21 June 2010 Unleash the hounds of early summer
How Obama changed the right
By E.J. Dionne Jr.
Monday, June 21, 2010
“The rise of the Tea Party movement is a throwback to an old form of libertarianism that sees most of the domestic policies that government has undertaken since the New Deal as unconstitutional. It typically perceives the most dangerous threats to freedom as the design of well-educated elitists out of touch with "American values."
http://www.washingtonpost.com/wp-dyn/content/article/2010/06/20/AR2010062002367.html?hpid=opinionsbox1
The Tea Party mobs are composed of the same part of the populace who championed George Wallace and Strom Thurmond. They’re as easily swayed by the quasi-literate efforts of an aging beauty pageant contestant as they were by an aging actor displaying the signs and symptoms of Alzheimer’s when first elected.
They complain, endlessly, about the liberal, educated, elitists – presumably anyone with a university degree that reads for education after graduation – but are enthralled by actors and pageant contestants who are participants in far more exclusive social elite – essentially a continuation of the jock and cheerleader/homecoming queen cliques of their high school days.
The animosity toward “educated elitists” seems to become evident in our culture as early as in grade school. In my youth, grade school students were tracked and sorted by reading and math abilities. By Jr. High (middle school) the lines were drawn and they haven’t seemed to vary much since. The VietNam pro/anti polarization that became so evident then seems to have remained mostly a constant since. The pro-war folks were the jocks, the pre-law people, beauty queen contestants, automobile dealership owners, etc. Those who found a safe place to avoid the war, those who enlisted, those who took the blue collar factory jobs, are, all too often just as opposed to the “liberal elite” as they were then. Those who evaded the war, who earned the degrees that put them into helping, construct a social safety net, which became underpaid teachers in underfunded schools, are just as unable to communicate the truths of science, social engineering, and all the reasons we need to choose science over mythology as they were in 1967.
It’s a long and bitter divide that isn’t likely to be resolved any time soon. The right wing will deal in lies and convince the working class and middle class to vote against their own welfare and self-interest yet again. The left will deal in truth, which unfortunately offends the mob that believes the myths. And the theocrats will do all they can to force their particular myth into laws that require everyone else to accept their myths.

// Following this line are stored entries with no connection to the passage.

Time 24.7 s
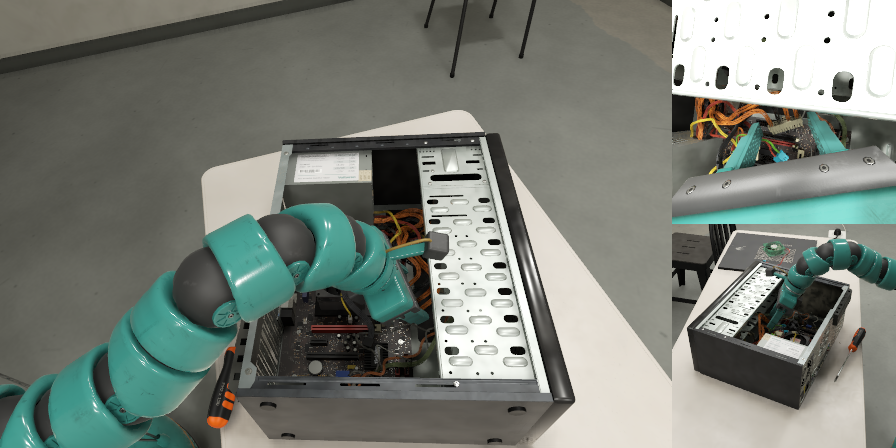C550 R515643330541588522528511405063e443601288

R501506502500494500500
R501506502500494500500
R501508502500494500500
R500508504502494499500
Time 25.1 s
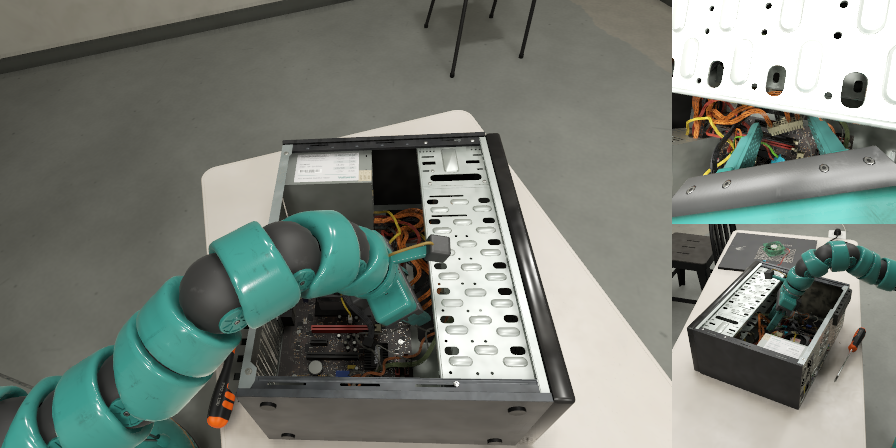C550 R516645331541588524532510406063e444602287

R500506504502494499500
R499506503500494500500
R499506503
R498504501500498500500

Truth may set us free but most people don’t want to hear the truth. If it disturbs their self-image, if it indicates that their youthful glory wasn’t glorious, it is highly unwelcome. That social separation that took place in grade school and junior high is still driving the society today. Perhaps we’d have been better off if our schooling was only about education.

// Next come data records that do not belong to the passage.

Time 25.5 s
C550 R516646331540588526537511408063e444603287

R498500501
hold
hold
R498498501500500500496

It puzzles me that anyone should hate the “Educated elite.” Education is one of those things that called out to our immigrant ancestors. They wanted a shot at education and the good things it brings. Once we made our voyages here, education became much more accessible. It wasn’t landed gentry who developed manned flight, who built the first nuclear reactor, who took us to the moon and back. It was the sons and daughters of immigrants who valued education as much as life. Somewhere, along a twisted path, we’ve decided that a lack of education, illiteracy, racism, and hatred are alright if you believe the right myth instead of science, if you can throw a ball or sit in a mob watching others throw it better, if your genetic coding provides physical symmetry, if you can make yourself part of the mob.
I’m lucky. While I’m not that well educated, I appreciate what education brings and abhor what illiteracy offers. The elite that draws so much scorn and hatred provides us with medical care, with great music, architecture, works of art, etc. If the mob lacks the ability to see and hear these benefits, I’m still able to appreciate them. I was brought up well, learned to appreciate knowledge for its own sake, quality above quantity.
We would do well to recall the ruinous period of Chinese History when Mao drove his mobs into the Great Cultural Revolution.
http://en.wikipedia.org/wiki/Cultural_Revolution
We’re seeing what may be a similar event building here. The threatened use of private firearms to “protect the Constitution” is as much a potential cultural disaster as what Mao unleashed.
Walter M Miller Jr. may well have captured more of our future than he intended.
Beate Leibowitz, ora pro me!
The pool heater flamed into function this morning. Much gratitude over small matters.